2.3 Reporting Requirements. The Executive shall keep the Board fully informed
of his conduct of the business and affairs of the Company and shall
supply to the Board such information as may be requested in connection
with the business and affairs of the Company.
2.4 Place of Business. The Executive will be based in the Company's offices
in Santa Clara, California, USA.
3. Compensation and Benefits.
3.1 Salary. The Executive's monthly gross salary at the date of hire will be
$8,000 (eight thousand U.S. dollars), payable on the Company's regularly
scheduled payroll dates. The Executive's salary shall be paid net of all
deductions that are legally required or authorized by the Executive.

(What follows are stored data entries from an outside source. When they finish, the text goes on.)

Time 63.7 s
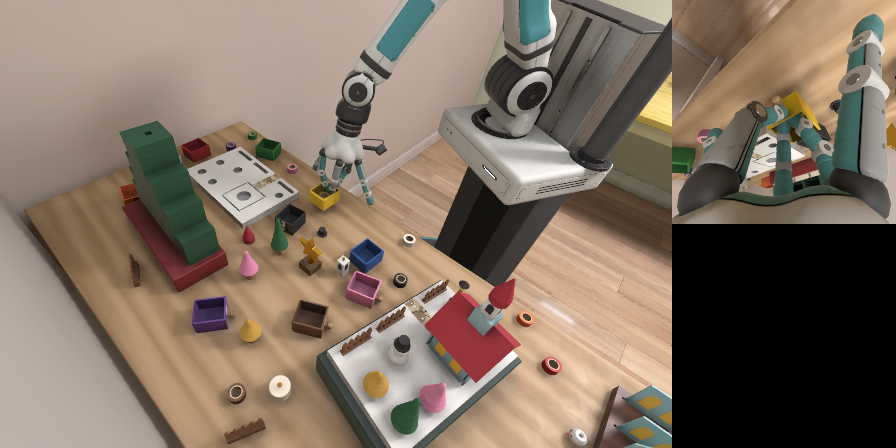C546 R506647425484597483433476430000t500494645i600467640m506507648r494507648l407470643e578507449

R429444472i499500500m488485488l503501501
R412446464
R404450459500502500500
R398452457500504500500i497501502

3.2 Annual Bonus. The Executive shall be entitled to earn an annual bonus
(the "Bonus"), not to exceed $40,000 (Forty Thousand Dollars) commencing
on 1999, based on the satisfaction of certain revenue and activity goals
to be established by the Company in its sole discretion following
consultation with the Executive. The final determination as to the
Executive's satisfaction of the pre-established goals and the amounts of
any Bonus payout in relationship to such performance shall be made by the
Company in its sole discretion. Except as otherwise specifically provided
in this Agreement, the Executive shall have no right or entitlement to
the Bonus or any part thereof unless he remains in the Company's employ
through the last date of the fiscal year to which the Bonus, or any such
part thereof, relates.
3.3 Sales Bonus. Without derogating from the provisions of Section 3.2 above,
the Executive shall be entitled to a sales bonus (the "Sales Bonus")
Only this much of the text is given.